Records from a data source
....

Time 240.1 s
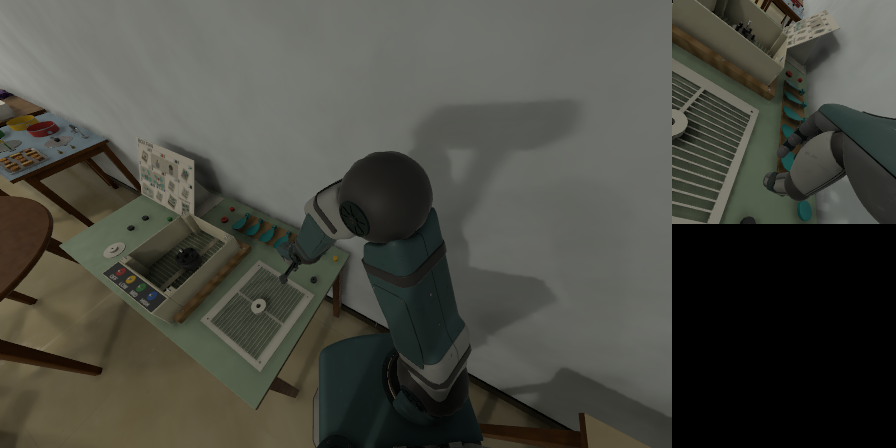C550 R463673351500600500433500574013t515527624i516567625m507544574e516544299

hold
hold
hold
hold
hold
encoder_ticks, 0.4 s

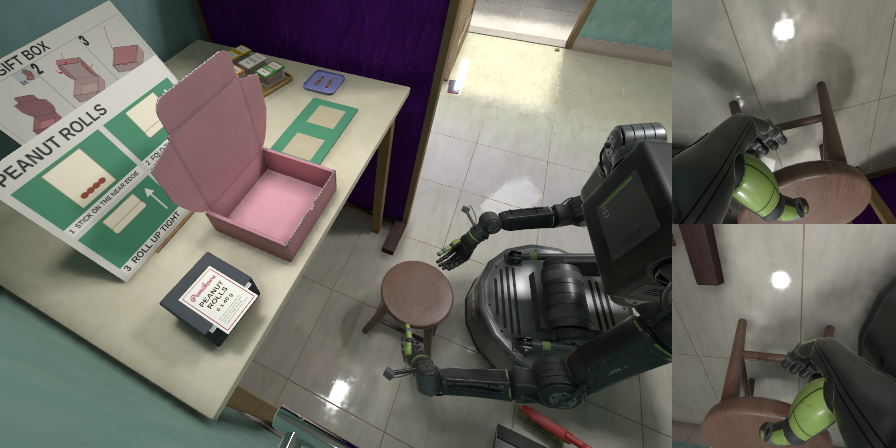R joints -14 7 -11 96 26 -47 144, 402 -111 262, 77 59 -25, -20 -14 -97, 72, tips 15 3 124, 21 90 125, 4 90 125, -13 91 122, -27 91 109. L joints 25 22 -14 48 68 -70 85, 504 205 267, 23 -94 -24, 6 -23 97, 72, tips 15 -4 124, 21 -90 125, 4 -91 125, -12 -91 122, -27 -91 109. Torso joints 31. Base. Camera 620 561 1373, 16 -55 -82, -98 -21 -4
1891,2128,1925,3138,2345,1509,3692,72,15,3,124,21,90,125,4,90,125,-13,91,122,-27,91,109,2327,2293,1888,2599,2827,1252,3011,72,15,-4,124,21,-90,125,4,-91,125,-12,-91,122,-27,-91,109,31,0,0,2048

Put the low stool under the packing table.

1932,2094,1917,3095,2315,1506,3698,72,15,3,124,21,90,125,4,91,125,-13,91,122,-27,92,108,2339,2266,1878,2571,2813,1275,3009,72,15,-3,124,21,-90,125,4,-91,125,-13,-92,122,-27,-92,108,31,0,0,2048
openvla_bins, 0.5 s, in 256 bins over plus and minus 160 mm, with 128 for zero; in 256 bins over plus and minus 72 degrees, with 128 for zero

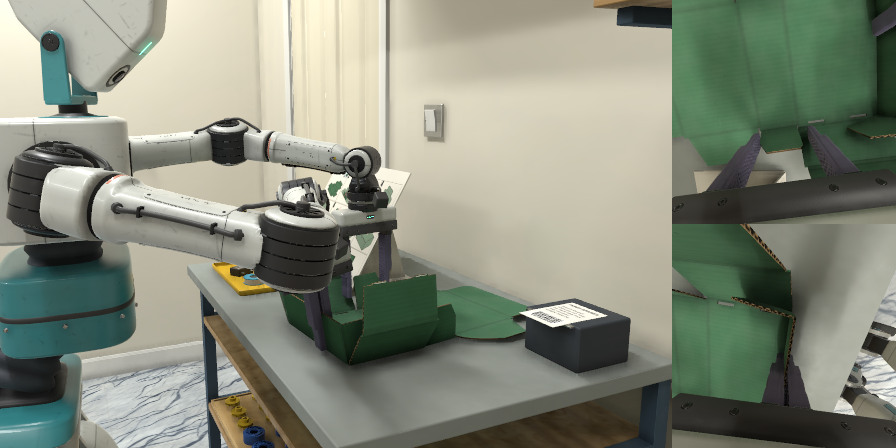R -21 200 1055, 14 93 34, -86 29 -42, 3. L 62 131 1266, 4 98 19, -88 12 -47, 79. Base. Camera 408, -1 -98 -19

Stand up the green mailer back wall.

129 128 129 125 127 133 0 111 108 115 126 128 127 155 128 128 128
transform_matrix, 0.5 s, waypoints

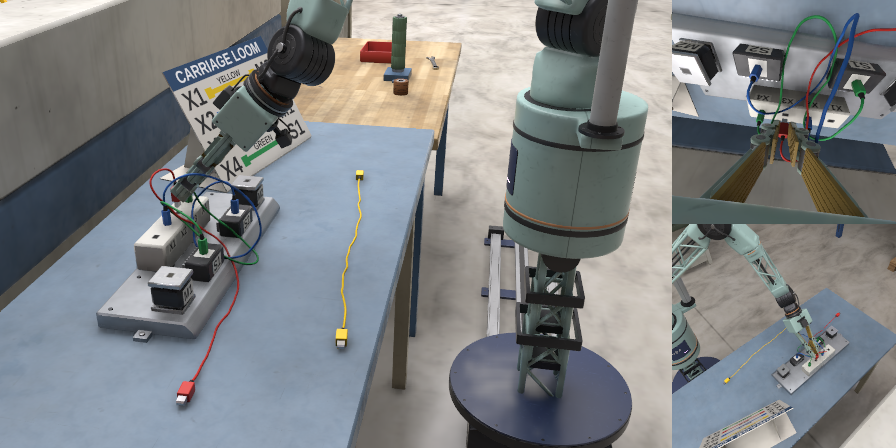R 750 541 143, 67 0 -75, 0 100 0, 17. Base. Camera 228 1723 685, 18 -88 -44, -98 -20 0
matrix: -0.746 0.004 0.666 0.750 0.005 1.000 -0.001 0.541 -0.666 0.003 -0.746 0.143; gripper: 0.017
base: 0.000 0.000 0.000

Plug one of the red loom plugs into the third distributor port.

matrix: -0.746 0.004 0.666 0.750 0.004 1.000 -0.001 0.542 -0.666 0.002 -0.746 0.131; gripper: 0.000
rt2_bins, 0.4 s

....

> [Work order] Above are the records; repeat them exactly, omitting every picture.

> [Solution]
Time 240.1 s
C550 R463673351500600500433500574013t515527624i516567625m507544574e516544299

hold
hold
hold
hold
hold
encoder_ticks, 0.4 s

R joints -14 7 -11 96 26 -47 144, 402 -111 262, 77 59 -25, -20 -14 -97, 72, tips 15 3 124, 21 90 125, 4 90 125, -13 91 122, -27 91 109. L joints 25 22 -14 48 68 -70 85, 504 205 267, 23 -94 -24, 6 -23 97, 72, tips 15 -4 124, 21 -90 125, 4 -91 125, -12 -91 122, -27 -91 109. Torso joints 31. Base. Camera 620 561 1373, 16 -55 -82, -98 -21 -4
1891,2128,1925,3138,2345,1509,3692,72,15,3,124,21,90,125,4,90,125,-13,91,122,-27,91,109,2327,2293,1888,2599,2827,1252,3011,72,15,-4,124,21,-90,125,4,-91,125,-12,-91,122,-27,-91,109,31,0,0,2048

Put the low stool under the packing table.

1932,2094,1917,3095,2315,1506,3698,72,15,3,124,21,90,125,4,91,125,-13,91,122,-27,92,108,2339,2266,1878,2571,2813,1275,3009,72,15,-3,124,21,-90,125,4,-91,125,-13,-92,122,-27,-92,108,31,0,0,2048
openvla_bins, 0.5 s, in 256 bins over plus and minus 160 mm, with 128 for zero; in 256 bins over plus and minus 72 degrees, with 128 for zero

R -21 200 1055, 14 93 34, -86 29 -42, 3. L 62 131 1266, 4 98 19, -88 12 -47, 79. Base. Camera 408, -1 -98 -19

Stand up the green mailer back wall.

129 128 129 125 127 133 0 111 108 115 126 128 127 155 128 128 128
transform_matrix, 0.5 s, waypoints

R 750 541 143, 67 0 -75, 0 100 0, 17. Base. Camera 228 1723 685, 18 -88 -44, -98 -20 0
matrix: -0.746 0.004 0.666 0.750 0.005 1.000 -0.001 0.541 -0.666 0.003 -0.746 0.143; gripper: 0.017
base: 0.000 0.000 0.000

Plug one of the red loom plugs into the third distributor port.

matrix: -0.746 0.004 0.666 0.750 0.004 1.000 -0.001 0.542 -0.666 0.002 -0.746 0.131; gripper: 0.000
rt2_bins, 0.4 s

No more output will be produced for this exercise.